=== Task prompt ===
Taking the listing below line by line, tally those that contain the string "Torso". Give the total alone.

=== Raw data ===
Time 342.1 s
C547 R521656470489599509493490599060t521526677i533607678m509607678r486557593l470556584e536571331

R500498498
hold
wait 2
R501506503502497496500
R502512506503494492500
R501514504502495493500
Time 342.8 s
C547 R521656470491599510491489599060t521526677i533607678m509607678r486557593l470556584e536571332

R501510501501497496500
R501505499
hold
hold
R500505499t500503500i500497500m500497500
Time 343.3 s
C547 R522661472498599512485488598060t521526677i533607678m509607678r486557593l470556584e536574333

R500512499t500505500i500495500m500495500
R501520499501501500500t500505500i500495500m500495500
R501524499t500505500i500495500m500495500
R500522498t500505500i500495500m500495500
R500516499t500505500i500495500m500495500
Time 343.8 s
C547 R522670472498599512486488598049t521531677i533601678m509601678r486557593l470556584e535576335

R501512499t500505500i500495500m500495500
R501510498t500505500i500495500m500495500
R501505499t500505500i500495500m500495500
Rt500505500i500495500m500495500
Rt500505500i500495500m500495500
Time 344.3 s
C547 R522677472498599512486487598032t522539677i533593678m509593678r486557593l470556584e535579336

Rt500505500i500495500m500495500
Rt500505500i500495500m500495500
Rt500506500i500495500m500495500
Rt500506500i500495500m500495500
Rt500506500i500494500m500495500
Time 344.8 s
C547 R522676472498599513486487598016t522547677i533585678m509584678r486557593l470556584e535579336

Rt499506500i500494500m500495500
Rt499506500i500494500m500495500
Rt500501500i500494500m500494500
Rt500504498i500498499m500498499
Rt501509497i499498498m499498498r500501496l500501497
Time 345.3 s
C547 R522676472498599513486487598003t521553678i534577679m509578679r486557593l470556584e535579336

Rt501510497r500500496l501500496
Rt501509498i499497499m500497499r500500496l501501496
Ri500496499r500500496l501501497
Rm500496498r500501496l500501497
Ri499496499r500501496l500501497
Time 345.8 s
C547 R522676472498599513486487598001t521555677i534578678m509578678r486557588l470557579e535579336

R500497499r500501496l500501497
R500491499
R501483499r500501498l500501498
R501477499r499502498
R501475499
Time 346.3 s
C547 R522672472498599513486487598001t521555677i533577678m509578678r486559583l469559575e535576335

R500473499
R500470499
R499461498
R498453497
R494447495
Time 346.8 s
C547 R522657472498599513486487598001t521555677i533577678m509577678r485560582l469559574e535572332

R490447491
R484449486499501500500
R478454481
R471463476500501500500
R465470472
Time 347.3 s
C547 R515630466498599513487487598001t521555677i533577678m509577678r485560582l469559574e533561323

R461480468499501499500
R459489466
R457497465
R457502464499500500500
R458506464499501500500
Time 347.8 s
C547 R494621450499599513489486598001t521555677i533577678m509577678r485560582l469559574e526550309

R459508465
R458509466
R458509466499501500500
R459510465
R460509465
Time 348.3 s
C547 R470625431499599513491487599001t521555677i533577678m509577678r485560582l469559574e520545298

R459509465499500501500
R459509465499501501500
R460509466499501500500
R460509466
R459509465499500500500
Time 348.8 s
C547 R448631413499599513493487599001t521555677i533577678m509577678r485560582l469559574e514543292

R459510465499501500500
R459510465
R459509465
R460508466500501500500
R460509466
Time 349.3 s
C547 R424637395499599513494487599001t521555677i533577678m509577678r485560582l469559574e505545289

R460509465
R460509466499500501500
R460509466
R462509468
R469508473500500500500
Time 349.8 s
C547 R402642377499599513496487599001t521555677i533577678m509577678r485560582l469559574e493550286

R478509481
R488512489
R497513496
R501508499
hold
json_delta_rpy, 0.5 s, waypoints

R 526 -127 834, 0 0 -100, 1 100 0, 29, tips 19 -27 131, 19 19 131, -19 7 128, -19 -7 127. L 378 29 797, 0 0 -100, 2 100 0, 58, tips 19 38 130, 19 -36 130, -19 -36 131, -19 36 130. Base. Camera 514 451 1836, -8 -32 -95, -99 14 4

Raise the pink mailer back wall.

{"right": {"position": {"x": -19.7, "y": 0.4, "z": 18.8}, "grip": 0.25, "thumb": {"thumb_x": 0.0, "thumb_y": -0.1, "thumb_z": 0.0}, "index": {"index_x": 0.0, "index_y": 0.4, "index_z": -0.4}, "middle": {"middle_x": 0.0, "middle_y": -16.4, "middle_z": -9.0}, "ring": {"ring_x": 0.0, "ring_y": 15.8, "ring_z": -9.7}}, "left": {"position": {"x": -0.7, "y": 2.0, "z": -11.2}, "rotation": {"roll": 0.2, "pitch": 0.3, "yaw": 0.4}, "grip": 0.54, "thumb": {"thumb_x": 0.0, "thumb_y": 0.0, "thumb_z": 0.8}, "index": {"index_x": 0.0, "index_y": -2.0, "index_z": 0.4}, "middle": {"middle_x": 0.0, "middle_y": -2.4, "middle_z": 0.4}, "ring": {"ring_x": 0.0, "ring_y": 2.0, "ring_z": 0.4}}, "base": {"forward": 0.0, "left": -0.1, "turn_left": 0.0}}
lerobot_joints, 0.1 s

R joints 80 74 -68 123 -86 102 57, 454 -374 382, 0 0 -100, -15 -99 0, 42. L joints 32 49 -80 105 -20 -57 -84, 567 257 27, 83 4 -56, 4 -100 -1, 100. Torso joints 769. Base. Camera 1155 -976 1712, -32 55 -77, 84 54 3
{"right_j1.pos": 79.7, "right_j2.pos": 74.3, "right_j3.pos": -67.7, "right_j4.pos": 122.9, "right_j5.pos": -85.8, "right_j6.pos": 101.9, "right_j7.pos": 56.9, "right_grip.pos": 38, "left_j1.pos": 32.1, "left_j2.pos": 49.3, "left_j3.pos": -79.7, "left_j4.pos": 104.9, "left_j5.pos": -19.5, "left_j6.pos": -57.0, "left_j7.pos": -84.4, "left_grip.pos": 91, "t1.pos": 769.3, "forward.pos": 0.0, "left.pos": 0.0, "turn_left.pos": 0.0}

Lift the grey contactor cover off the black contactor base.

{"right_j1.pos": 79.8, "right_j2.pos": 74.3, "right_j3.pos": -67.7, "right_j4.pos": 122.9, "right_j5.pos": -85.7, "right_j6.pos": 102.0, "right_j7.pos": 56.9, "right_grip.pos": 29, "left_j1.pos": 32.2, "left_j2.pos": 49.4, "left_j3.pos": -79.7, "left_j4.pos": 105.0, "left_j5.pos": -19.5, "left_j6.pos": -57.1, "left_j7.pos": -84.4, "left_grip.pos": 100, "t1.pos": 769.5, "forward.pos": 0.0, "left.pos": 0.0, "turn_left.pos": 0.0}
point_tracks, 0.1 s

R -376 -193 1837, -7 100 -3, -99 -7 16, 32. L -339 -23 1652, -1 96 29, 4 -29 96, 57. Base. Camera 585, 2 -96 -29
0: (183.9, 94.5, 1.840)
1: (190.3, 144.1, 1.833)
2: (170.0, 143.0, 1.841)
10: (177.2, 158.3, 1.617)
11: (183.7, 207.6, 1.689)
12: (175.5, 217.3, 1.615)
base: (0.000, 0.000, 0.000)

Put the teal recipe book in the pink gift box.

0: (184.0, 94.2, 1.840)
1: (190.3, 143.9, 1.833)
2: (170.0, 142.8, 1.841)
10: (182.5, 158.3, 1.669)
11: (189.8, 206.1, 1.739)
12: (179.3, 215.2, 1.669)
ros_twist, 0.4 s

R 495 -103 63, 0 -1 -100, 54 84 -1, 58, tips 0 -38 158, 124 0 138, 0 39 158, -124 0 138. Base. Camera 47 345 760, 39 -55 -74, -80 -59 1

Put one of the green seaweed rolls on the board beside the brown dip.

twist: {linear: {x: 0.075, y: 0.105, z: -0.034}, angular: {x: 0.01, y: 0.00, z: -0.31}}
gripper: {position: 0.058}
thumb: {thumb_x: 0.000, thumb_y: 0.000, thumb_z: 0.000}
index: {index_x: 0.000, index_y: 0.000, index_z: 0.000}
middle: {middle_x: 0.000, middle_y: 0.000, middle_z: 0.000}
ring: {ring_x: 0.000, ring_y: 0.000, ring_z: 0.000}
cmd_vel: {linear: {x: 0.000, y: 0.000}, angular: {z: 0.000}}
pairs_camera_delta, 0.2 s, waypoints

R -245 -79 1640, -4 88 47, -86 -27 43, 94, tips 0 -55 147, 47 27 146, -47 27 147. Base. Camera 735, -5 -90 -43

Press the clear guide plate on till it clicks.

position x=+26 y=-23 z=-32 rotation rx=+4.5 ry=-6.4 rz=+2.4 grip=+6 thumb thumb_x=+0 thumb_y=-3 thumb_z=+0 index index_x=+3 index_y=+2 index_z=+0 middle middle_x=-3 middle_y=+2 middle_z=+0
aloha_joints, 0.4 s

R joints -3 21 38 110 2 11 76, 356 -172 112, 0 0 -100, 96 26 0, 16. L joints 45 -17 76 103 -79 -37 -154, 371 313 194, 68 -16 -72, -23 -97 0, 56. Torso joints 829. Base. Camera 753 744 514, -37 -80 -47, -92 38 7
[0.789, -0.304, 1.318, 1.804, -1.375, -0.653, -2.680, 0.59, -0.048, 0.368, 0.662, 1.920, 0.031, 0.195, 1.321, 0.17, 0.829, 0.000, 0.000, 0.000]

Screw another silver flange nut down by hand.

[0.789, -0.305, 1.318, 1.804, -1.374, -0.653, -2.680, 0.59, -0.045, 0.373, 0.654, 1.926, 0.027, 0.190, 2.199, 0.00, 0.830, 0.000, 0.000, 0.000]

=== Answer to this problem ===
2